At the same time, wind farms are getting larger; the newest wind farm in the Dogger Bank region of the North Sea has the same installed capacity as Hinkley Point C and is expected to produce about two-thirds of its annual electricity.
The study says that the success of UK offshore windfarms, which are now primarily built in the Dogger Bank also means the UK has considerable skills and expertise than can be exported around the world.
The researchers also say this success means even more ambitious projects may now be attempted at offshore wind farms, such as producing hydrogen fuels using the wind power on site, out at sea.

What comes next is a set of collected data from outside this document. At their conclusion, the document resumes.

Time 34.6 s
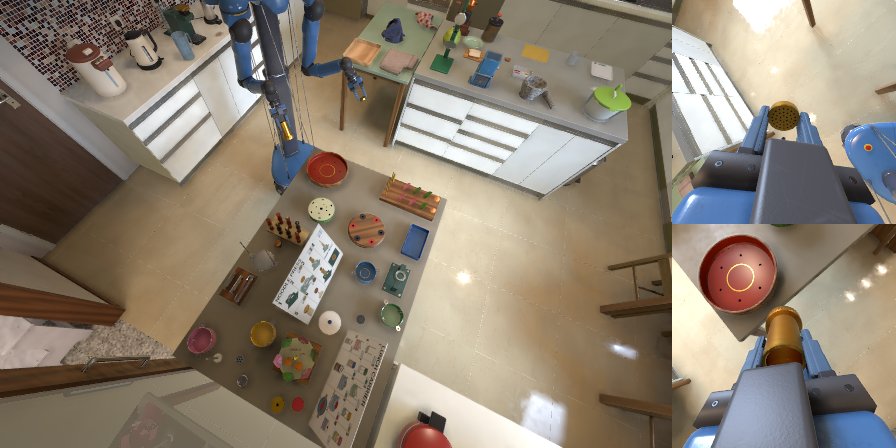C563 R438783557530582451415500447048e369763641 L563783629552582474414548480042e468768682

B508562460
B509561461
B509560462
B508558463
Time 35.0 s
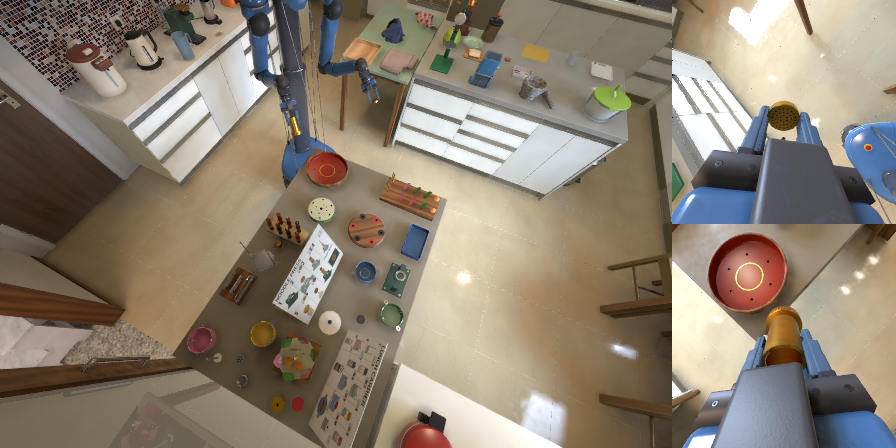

Hydrogen fuels could be another key technology in helping decarbonise the UK, by replacing petrol used in transportation and natural gas used for heating homes.
In 2010, a Scottish Government report stated the offshore wind sector alone offered the potential for 28,000 direct jobs and a further 20,000 jobs in related industries, as well as £7.1bn investment in Scotland by 2020.
The Scottish Government’s low carbon strategy described the large scale development of offshore wind as representing the “biggest opportunity for sustainable economic growth in Scotland for a generation” with Scotland having an estimated 25% of Europe’s offshore wind potential.
But in February, it emerged that it had in fact created just six per cent of the 28,000 direct jobs predicted. Official estimates stated that there were just 1,700 full-time jobs in the offshore wind sector in Scotland, a fraction of the numbers projected by 2020.
Onshore wind – the cheapest form of new power generation – currently provides more than 70% of Scotland’s renewable energy capacity (8,357MW out of 11,891MW).
But there are other major projects in the pipeline.
Swedish energy giant Vattenfall have unveiled plans to build two more wind farms in Scotland - as part of a renewables revolution.
The proposed developments in Dumfries and Galloway could together produce enough electricity to annually power around 300,000 homes.
Vattenfall, which was awarded a multi-million-pound contract for the construction of South Kyle Wind Farm, said it submitted a scoping report to the Scottish Government this month. The project is expected to complete by 2023 and will be able to power around 170,000 homes, saving nearly 300,000 tonnes of carbon emissions annually.
The Whiteneuk Wind Farm project would be built around three miles south of Moniaive and consist of up to 35 wind turbines with a blade tip height of up to 250m.
The Quantans Hill Wind Farm project, north-east of Carsphairn village, would have up to 21 wind turbines.
A Department for Business, Energy and Industrial Strategy spokesman said: “The offshore wind sector is a major British success story, with the UK now home to the world’s largest wind farms powering millions of homes each year.
“Today’s report shows there are further benefits coming down the track, with offshore wind playing a key part of our drive to provide cleaner, greener electricity and create hundreds of thousands of green collar jobs in the supply chain.”